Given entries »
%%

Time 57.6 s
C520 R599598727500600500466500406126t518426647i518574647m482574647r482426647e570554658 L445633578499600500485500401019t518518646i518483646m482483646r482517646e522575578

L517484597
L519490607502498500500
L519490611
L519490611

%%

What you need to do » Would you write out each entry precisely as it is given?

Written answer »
Time 57.6 s
C520 R599598727500600500466500406126t518426647i518574647m482574647r482426647e570554658 L445633578499600500485500401019t518518646i518483646m482483646r482517646e522575578

L517484597
L519490607502498500500
L519490611
L519490611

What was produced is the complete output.